Legendary. Thank you for saving this show from mediocrity, Caesar. That was awesome. Along with Jake, you just bitchslapped ninety-nine percent of the Call of Duty fan base. Also, you know how people think the internet would be much different if people were allowed to confront others face-to-face? Yeah. Not so much.
33:50 – THE SAMSUNG AD PLACEMENT DETECTION ROBOT HAS DETECTED SAMSUNG AD PLACEMENT.
34:20 – THE SAMSUNG AD PLACEMENT DETECTION ROBOT HAS DETECTED SAMSUNG AD PLACEMENT.
35:13 – Hannah, no. You’re not allowed to mock someone else’s fashion overindulgence.
36:28 – Imagine the look on all the wrestling purists’ faces when Hannah announced “Ted DiBiase” and ended up getting his less talented, less charismatic son. See, everybody has a price! Ha ha ha ha! And uh, yeah. DiBiase was one of the cheapest talents they could bring in for a guest appearance.
36:47 – Hannah: “The crowd loves you.” That’s a first.
This challenge is bunk. It exists on the premise that people are interested in watching sports. Therefore, people want to watch others play video games based on sports. It does not work that way. Even the realistic Madden can’t do it. Professional wrestling is about two people pretending to beat the crap out of each other while “telling a story”. WWE Smackdown! Versus RAW is about finding the cheapest move and abusing the hell out of it. All this Elimination Challenge™ has proven is that this was a terrible game to choose. And that Ted DiBiase can’t carry Joel Gourdin to passable commentary. Though I don’t know who that’s a reflection on. Wait, they’re playing the game? And they just finished? And Kat won?
42:00 – Joel: “The Edge wins!” His name is Edge. Not The Edge. God dammit so much.

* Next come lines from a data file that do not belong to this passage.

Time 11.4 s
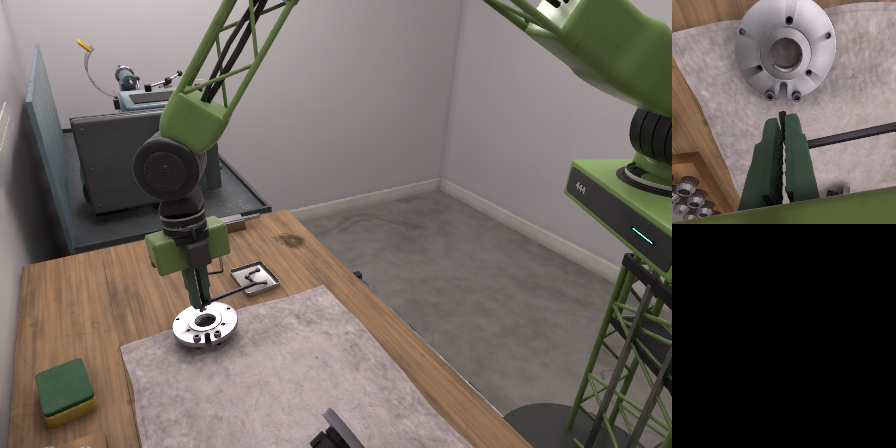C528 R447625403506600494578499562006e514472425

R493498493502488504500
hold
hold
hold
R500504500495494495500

Don’t worry, Faye. You’ve exposed your talents to a national audience. Your prize? A bunch of fat, overweight slobs will stalk you across the internet and expose themselves to you. Congratulations. Even when you lost, you…yeah, you lost.
Two Caesars out of five. I don’t know what that means. I just thought the picture was funny. Know what I’m sayin? WORD!?